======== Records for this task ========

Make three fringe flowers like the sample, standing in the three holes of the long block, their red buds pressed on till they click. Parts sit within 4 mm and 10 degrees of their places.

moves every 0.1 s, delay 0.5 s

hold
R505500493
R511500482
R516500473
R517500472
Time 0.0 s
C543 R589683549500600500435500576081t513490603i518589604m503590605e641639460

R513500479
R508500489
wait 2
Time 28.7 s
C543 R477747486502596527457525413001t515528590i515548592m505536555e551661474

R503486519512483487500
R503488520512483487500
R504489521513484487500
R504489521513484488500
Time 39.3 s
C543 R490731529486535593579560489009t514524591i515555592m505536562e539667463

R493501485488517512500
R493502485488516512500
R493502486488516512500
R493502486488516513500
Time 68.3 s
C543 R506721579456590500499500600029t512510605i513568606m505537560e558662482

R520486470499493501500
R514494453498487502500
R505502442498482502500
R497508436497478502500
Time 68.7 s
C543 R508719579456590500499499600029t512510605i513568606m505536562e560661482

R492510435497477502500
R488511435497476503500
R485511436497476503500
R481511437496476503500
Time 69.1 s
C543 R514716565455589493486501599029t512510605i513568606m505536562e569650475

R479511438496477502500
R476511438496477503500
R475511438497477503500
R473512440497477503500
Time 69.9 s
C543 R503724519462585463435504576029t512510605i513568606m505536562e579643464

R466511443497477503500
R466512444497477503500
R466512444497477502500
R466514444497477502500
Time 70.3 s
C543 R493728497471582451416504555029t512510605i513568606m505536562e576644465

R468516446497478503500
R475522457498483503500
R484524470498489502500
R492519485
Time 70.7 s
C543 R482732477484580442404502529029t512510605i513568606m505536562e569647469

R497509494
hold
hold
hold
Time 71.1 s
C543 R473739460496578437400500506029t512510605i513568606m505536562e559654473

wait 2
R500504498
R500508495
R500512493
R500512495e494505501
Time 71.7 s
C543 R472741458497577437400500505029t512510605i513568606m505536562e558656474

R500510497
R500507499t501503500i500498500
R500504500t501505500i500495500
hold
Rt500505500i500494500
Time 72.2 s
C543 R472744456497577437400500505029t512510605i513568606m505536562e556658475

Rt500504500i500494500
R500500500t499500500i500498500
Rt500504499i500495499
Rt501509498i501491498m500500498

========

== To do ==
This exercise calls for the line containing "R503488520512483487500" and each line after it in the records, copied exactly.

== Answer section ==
R503488520512483487500
R504489521513484487500
R504489521513484488500
Time 39.3 s
C543 R490731529486535593579560489009t514524591i515555592m505536562e539667463

R493501485488517512500
R493502485488516512500
R493502486488516512500
R493502486488516513500
Time 68.3 s
C543 R506721579456590500499500600029t512510605i513568606m505537560e558662482

R520486470499493501500
R514494453498487502500
R505502442498482502500
R497508436497478502500
Time 68.7 s
C543 R508719579456590500499499600029t512510605i513568606m505536562e560661482

R492510435497477502500
R488511435497476503500
R485511436497476503500
R481511437496476503500
Time 69.1 s
C543 R514716565455589493486501599029t512510605i513568606m505536562e569650475

R479511438496477502500
R476511438496477503500
R475511438497477503500
R473512440497477503500
Time 69.9 s
C543 R503724519462585463435504576029t512510605i513568606m505536562e579643464

R466511443497477503500
R466512444497477503500
R466512444497477502500
R466514444497477502500
Time 70.3 s
C543 R493728497471582451416504555029t512510605i513568606m505536562e576644465

R468516446497478503500
R475522457498483503500
R484524470498489502500
R492519485
Time 70.7 s
C543 R482732477484580442404502529029t512510605i513568606m505536562e569647469

R497509494
hold
hold
hold
Time 71.1 s
C543 R473739460496578437400500506029t512510605i513568606m505536562e559654473

wait 2
R500504498
R500508495
R500512493
R500512495e494505501
Time 71.7 s
C543 R472741458497577437400500505029t512510605i513568606m505536562e558656474

R500510497
R500507499t501503500i500498500
R500504500t501505500i500495500
hold
Rt500505500i500494500
Time 72.2 s
C543 R472744456497577437400500505029t512510605i513568606m505536562e556658475

Rt500504500i500494500
R500500500t499500500i500498500
Rt500504499i500495499
Rt501509498i501491498m500500498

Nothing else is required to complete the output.